Cat of a Different Colour (Part One)

Panther’s cars were always of high quality, if occasionally in questionable taste.

1972 Panther J72. Image:

As someone whose taste in houses and the objects that fill them resides firmly in the 18th and 19th Centuries, I’ve always had an ambivalent if not antipathetic attitude towards reproductions, which I tend to regard as antiques for people who don’t like old stuff. That said, I can fully appreciate the appeal of a motor vehicle with well executed retro styling concealing modern mechanical and electrical components(1).
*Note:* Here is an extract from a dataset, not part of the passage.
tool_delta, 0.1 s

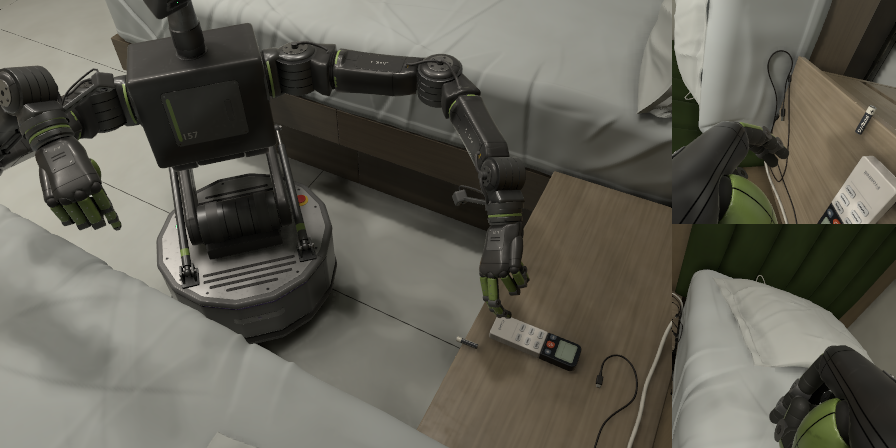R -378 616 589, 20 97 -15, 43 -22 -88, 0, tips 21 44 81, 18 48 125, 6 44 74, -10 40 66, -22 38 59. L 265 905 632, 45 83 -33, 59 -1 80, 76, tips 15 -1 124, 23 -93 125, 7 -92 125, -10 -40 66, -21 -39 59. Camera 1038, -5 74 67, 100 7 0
Such vehicles offer the best of both worlds: contemporary standards of reliability, efficiency and safety combined with the nostalgia for a simpler and more innocent time when motoring was a pleasure and not a crime against humanity.

Robert Jankel (1938 – 2005) was born in London into a family that owned a fashion business, Goldenfelds, so it was natural for him to join that business after he graduated from the Chelsea College of Science and Technology. In the Swinging Sixties, London was the epicentre and beating heart of the fashion scene and Jankel found some success as a clothes designer. That was not, however, where his heart really lay and he occupied his spare time restoring old cars, including an Austin 7, numerous Jaguars and a 1930s Rolls-Royce.

Robert Jankel. Image:

Jankel had studied engineering at college and his passion for all things automotive remained undimmed, so in 1971 he sold his shareholding in the fashion business and established Panther(2) Westwinds at his home in Walton-on-Thames, Surrey. The initial business plan was for the restoration of classic Rolls-Royce cars. The choice of location was a wise one as it was just five miles (8km) from the town of Byfleet, where engineers and craftsmen had been building racing cars and replicas for the nearby Brooklands racing circuit since it opened in 1907. With easy access to such a pool of automotive talent and expertise, it was simple for Jankel to outsource some of the more specialised aspects of the restoration work.

Jankel had another vision, however: to build traditional looking sports cars using bought-in modern engines and componentry. Panther’s first car was the J72, unveiled in February 1972. It was pretty much a straight copy of the 1936 SS100, a two-seat roadster built by S.S. Cars Limited, the company that would be renamed Jaguar in March 1945(3). Jankel was initially coy about his plans, describing the J72 as a one-off, a show car and personal toy, with no plans for it to go into production. Such was the level of interest generated by the J72 that the business opportunity quickly became clear.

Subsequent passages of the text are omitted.